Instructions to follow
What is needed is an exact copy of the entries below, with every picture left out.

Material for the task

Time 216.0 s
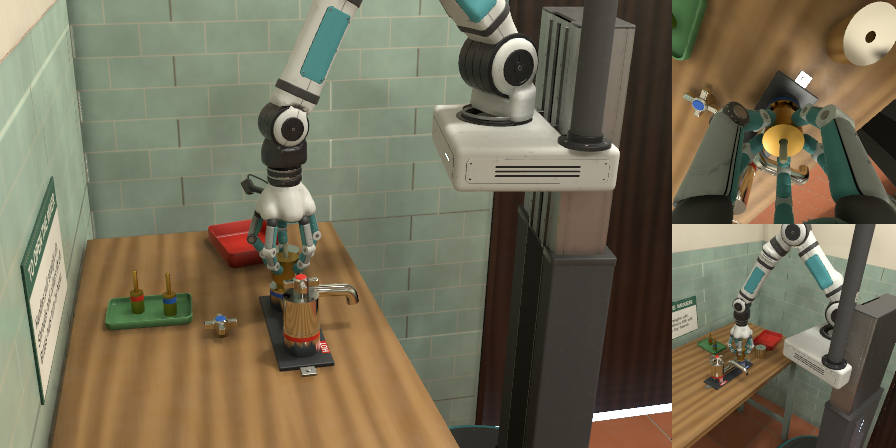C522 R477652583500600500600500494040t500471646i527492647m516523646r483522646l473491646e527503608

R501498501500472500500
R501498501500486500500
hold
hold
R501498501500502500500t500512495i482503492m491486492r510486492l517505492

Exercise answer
Time 216.0 s
C522 R477652583500600500600500494040t500471646i527492647m516523646r483522646l473491646e527503608

R501498501500472500500
R501498501500486500500
hold
hold
R501498501500502500500t500512495i482503492m491486492r510486492l517505492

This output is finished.